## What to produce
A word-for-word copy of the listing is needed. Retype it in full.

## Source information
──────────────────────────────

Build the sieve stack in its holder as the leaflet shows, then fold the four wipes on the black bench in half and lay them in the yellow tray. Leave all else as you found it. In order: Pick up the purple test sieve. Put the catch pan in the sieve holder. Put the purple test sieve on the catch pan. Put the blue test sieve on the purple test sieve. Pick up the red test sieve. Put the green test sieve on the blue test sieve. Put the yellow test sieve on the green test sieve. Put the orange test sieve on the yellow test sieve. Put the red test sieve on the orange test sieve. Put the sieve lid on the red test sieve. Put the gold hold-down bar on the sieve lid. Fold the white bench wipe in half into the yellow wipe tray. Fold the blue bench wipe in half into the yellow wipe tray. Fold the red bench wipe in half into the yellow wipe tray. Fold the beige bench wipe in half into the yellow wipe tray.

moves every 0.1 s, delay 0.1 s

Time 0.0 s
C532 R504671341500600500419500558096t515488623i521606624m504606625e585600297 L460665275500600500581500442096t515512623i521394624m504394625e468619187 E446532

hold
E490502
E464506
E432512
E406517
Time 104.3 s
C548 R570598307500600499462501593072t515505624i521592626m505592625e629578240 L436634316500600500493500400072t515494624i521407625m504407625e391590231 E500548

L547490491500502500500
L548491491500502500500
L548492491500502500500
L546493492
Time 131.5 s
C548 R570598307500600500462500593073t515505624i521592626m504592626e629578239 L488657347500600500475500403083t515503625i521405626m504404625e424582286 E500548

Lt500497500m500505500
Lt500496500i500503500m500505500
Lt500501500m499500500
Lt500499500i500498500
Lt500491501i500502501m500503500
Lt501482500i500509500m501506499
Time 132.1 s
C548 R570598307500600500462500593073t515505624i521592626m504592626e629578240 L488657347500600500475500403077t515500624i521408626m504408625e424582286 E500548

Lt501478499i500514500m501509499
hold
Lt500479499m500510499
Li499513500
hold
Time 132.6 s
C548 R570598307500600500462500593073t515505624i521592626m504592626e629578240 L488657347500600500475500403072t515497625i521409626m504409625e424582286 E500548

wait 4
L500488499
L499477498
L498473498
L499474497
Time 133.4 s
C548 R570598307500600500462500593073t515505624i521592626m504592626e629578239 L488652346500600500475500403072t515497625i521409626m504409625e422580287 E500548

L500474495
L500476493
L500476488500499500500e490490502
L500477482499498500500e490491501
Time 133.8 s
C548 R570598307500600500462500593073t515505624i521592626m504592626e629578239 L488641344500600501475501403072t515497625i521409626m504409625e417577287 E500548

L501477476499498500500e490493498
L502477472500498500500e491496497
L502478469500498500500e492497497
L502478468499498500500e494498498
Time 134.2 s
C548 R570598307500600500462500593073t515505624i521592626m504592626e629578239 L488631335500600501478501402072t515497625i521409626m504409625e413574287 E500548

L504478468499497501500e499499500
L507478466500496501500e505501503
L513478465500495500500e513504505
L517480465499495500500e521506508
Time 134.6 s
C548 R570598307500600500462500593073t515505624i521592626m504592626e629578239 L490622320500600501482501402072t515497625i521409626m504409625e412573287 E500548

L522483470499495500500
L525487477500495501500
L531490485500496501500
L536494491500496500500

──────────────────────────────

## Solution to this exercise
Build the sieve stack in its holder as the leaflet shows, then fold the four wipes on the black bench in half and lay them in the yellow tray. Leave all else as you found it. In order: Pick up the purple test sieve. Put the catch pan in the sieve holder. Put the purple test sieve on the catch pan. Put the blue test sieve on the purple test sieve. Pick up the red test sieve. Put the green test sieve on the blue test sieve. Put the yellow test sieve on the green test sieve. Put the orange test sieve on the yellow test sieve. Put the red test sieve on the orange test sieve. Put the sieve lid on the red test sieve. Put the gold hold-down bar on the sieve lid. Fold the white bench wipe in half into the yellow wipe tray. Fold the blue bench wipe in half into the yellow wipe tray. Fold the red bench wipe in half into the yellow wipe tray. Fold the beige bench wipe in half into the yellow wipe tray.

moves every 0.1 s, delay 0.1 s

Time 0.0 s
C532 R504671341500600500419500558096t515488623i521606624m504606625e585600297 L460665275500600500581500442096t515512623i521394624m504394625e468619187 E446532

hold
E490502
E464506
E432512
E406517
Time 104.3 s
C548 R570598307500600499462501593072t515505624i521592626m505592625e629578240 L436634316500600500493500400072t515494624i521407625m504407625e391590231 E500548

L547490491500502500500
L548491491500502500500
L548492491500502500500
L546493492
Time 131.5 s
C548 R570598307500600500462500593073t515505624i521592626m504592626e629578239 L488657347500600500475500403083t515503625i521405626m504404625e424582286 E500548

Lt500497500m500505500
Lt500496500i500503500m500505500
Lt500501500m499500500
Lt500499500i500498500
Lt500491501i500502501m500503500
Lt501482500i500509500m501506499
Time 132.1 s
C548 R570598307500600500462500593073t515505624i521592626m504592626e629578240 L488657347500600500475500403077t515500624i521408626m504408625e424582286 E500548

Lt501478499i500514500m501509499
hold
Lt500479499m500510499
Li499513500
hold
Time 132.6 s
C548 R570598307500600500462500593073t515505624i521592626m504592626e629578240 L488657347500600500475500403072t515497625i521409626m504409625e424582286 E500548

wait 4
L500488499
L499477498
L498473498
L499474497
Time 133.4 s
C548 R570598307500600500462500593073t515505624i521592626m504592626e629578239 L488652346500600500475500403072t515497625i521409626m504409625e422580287 E500548

L500474495
L500476493
L500476488500499500500e490490502
L500477482499498500500e490491501
Time 133.8 s
C548 R570598307500600500462500593073t515505624i521592626m504592626e629578239 L488641344500600501475501403072t515497625i521409626m504409625e417577287 E500548

L501477476499498500500e490493498
L502477472500498500500e491496497
L502478469500498500500e492497497
L502478468499498500500e494498498
Time 134.2 s
C548 R570598307500600500462500593073t515505624i521592626m504592626e629578239 L488631335500600501478501402072t515497625i521409626m504409625e413574287 E500548

L504478468499497501500e499499500
L507478466500496501500e505501503
L513478465500495500500e513504505
L517480465499495500500e521506508
Time 134.6 s
C548 R570598307500600500462500593073t515505624i521592626m504592626e629578239 L490622320500600501482501402072t515497625i521409626m504409625e412573287 E500548

L522483470499495500500
L525487477500495501500
L531490485500496501500
L536494491500496500500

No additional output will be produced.